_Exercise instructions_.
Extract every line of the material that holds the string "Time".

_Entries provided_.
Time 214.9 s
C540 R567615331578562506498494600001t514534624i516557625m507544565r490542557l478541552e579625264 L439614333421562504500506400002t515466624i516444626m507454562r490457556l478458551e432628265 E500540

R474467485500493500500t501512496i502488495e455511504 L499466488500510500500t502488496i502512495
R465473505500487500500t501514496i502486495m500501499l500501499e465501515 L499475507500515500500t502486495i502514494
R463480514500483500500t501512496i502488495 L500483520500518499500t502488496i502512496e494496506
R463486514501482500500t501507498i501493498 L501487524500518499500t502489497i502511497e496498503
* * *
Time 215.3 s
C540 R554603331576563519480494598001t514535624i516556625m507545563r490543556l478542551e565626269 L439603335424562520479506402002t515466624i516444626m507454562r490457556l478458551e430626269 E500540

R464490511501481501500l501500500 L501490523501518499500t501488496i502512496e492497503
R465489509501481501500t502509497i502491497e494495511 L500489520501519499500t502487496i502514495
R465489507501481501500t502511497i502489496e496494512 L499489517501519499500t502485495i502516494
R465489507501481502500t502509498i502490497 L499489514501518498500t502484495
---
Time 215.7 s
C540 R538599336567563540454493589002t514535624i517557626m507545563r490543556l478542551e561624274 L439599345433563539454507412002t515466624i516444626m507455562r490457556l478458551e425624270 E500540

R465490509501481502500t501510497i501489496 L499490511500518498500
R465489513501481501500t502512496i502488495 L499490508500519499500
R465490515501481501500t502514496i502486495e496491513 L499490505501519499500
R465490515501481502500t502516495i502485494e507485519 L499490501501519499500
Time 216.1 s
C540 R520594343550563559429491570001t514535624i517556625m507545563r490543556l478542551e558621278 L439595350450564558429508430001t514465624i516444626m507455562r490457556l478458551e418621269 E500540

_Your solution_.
Time 214.9 s
Time 215.3 s
Time 215.7 s
Time 216.1 s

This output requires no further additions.